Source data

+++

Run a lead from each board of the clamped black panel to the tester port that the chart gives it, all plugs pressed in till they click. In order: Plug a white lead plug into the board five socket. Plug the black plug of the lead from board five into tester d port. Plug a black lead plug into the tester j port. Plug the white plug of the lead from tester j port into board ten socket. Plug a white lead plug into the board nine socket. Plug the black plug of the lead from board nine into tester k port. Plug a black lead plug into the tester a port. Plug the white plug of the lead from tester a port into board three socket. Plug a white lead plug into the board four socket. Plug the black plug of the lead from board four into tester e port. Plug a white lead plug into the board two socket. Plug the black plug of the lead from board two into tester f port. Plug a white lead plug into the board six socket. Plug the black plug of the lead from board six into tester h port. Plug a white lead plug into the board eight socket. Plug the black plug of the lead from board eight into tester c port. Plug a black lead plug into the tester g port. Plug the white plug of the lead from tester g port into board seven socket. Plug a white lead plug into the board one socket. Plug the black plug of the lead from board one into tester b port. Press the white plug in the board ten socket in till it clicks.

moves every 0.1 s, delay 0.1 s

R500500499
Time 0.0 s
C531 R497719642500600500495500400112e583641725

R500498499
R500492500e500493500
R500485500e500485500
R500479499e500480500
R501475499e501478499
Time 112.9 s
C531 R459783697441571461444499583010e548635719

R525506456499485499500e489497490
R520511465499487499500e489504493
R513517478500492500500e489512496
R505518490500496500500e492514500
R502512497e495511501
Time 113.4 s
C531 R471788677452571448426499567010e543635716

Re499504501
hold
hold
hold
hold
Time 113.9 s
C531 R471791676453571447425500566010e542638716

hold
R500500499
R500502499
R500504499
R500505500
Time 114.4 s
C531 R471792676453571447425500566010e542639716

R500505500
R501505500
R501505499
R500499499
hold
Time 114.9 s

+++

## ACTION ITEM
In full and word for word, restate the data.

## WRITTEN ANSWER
Run a lead from each board of the clamped black panel to the tester port that the chart gives it, all plugs pressed in till they click. In order: Plug a white lead plug into the board five socket. Plug the black plug of the lead from board five into tester d port. Plug a black lead plug into the tester j port. Plug the white plug of the lead from tester j port into board ten socket. Plug a white lead plug into the board nine socket. Plug the black plug of the lead from board nine into tester k port. Plug a black lead plug into the tester a port. Plug the white plug of the lead from tester a port into board three socket. Plug a white lead plug into the board four socket. Plug the black plug of the lead from board four into tester e port. Plug a white lead plug into the board two socket. Plug the black plug of the lead from board two into tester f port. Plug a white lead plug into the board six socket. Plug the black plug of the lead from board six into tester h port. Plug a white lead plug into the board eight socket. Plug the black plug of the lead from board eight into tester c port. Plug a black lead plug into the tester g port. Plug the white plug of the lead from tester g port into board seven socket. Plug a white lead plug into the board one socket. Plug the black plug of the lead from board one into tester b port. Press the white plug in the board ten socket in till it clicks.

moves every 0.1 s, delay 0.1 s

R500500499
Time 0.0 s
C531 R497719642500600500495500400112e583641725

R500498499
R500492500e500493500
R500485500e500485500
R500479499e500480500
R501475499e501478499
Time 112.9 s
C531 R459783697441571461444499583010e548635719

R525506456499485499500e489497490
R520511465499487499500e489504493
R513517478500492500500e489512496
R505518490500496500500e492514500
R502512497e495511501
Time 113.4 s
C531 R471788677452571448426499567010e543635716

Re499504501
hold
hold
hold
hold
Time 113.9 s
C531 R471791676453571447425500566010e542638716

hold
R500500499
R500502499
R500504499
R500505500
Time 114.4 s
C531 R471792676453571447425500566010e542639716

R500505500
R501505500
R501505499
R500499499
hold
Time 114.9 s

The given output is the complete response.